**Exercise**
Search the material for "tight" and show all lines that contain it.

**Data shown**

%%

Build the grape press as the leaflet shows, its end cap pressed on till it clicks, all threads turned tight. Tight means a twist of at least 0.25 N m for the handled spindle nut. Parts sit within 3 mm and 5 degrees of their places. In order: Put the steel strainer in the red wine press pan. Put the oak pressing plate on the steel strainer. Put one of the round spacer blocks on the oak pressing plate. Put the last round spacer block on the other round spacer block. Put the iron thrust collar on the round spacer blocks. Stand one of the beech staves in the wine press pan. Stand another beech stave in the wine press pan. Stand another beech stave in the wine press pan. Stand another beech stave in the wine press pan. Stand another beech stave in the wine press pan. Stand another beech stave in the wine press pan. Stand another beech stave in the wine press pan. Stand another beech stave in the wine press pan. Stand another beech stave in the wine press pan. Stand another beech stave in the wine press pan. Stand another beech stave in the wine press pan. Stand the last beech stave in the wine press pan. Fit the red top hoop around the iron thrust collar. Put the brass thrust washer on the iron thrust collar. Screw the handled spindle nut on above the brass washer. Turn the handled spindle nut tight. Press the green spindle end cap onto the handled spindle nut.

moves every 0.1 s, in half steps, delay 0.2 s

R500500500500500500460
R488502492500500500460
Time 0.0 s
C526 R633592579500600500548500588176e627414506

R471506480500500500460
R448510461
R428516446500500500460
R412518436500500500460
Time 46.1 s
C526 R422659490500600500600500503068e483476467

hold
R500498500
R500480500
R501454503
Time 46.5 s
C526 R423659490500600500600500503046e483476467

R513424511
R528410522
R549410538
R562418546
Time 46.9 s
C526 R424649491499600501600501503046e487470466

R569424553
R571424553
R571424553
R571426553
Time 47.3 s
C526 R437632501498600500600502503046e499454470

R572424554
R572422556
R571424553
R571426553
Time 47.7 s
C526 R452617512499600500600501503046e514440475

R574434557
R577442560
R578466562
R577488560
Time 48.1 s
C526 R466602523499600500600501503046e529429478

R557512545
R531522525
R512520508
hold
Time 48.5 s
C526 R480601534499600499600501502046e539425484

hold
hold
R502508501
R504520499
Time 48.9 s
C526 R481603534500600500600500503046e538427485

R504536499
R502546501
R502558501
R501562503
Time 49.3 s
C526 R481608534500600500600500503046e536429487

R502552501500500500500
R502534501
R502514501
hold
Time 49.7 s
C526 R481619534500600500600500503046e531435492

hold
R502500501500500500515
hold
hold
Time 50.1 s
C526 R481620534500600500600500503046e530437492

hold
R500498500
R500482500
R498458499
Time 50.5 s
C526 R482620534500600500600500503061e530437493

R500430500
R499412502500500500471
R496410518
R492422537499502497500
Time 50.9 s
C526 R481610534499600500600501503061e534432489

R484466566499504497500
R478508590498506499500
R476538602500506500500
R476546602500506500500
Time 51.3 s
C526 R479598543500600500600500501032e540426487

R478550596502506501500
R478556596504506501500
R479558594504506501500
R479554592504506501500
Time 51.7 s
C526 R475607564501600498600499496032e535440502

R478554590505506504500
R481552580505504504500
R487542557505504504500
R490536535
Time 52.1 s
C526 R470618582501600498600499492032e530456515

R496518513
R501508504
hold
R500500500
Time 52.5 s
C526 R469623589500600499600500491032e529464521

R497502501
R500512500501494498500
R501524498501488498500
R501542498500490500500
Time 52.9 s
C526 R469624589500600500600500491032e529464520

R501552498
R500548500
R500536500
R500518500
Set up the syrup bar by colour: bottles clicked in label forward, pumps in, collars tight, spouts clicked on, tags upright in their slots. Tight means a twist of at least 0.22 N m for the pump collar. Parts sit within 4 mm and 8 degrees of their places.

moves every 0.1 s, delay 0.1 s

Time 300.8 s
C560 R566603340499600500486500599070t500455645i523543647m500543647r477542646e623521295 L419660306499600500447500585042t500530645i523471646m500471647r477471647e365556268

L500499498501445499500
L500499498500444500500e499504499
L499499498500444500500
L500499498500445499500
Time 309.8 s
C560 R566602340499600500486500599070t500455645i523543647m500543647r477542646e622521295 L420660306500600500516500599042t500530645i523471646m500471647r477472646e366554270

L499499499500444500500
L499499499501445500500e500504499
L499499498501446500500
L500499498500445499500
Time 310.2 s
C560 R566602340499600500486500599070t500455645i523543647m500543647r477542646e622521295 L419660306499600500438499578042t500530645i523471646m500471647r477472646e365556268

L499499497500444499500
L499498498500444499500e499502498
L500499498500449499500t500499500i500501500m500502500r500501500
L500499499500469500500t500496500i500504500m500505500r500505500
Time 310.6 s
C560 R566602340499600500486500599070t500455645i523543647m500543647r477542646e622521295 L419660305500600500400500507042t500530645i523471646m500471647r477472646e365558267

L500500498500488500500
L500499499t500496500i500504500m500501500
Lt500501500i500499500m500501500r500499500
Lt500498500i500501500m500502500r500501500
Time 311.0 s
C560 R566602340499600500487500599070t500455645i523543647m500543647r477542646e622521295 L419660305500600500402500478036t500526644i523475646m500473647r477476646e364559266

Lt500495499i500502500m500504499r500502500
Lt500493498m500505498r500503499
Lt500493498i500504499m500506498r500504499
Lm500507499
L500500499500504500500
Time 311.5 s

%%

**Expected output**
Build the grape press as the leaflet shows, its end cap pressed on till it clicks, all threads turned tight. Tight means a twist of at least 0.25 N m for the handled spindle nut. Parts sit within 3 mm and 5 degrees of their places. In order: Put the steel strainer in the red wine press pan. Put the oak pressing plate on the steel strainer. Put one of the round spacer blocks on the oak pressing plate. Put the last round spacer block on the other round spacer block. Put the iron thrust collar on the round spacer blocks. Stand one of the beech staves in the wine press pan. Stand another beech stave in the wine press pan. Stand another beech stave in the wine press pan. Stand another beech stave in the wine press pan. Stand another beech stave in the wine press pan. Stand another beech stave in the wine press pan. Stand another beech stave in the wine press pan. Stand another beech stave in the wine press pan. Stand another beech stave in the wine press pan. Stand another beech stave in the wine press pan. Stand another beech stave in the wine press pan. Stand the last beech stave in the wine press pan. Fit the red top hoop around the iron thrust collar. Put the brass thrust washer on the iron thrust collar. Screw the handled spindle nut on above the brass washer. Turn the handled spindle nut tight. Press the green spindle end cap onto the handled spindle nut.
Set up the syrup bar by colour: bottles clicked in label forward, pumps in, collars tight, spouts clicked on, tags upright in their slots. Tight means a twist of at least 0.22 N m for the pump collar. Parts sit within 4 mm and 8 degrees of their places.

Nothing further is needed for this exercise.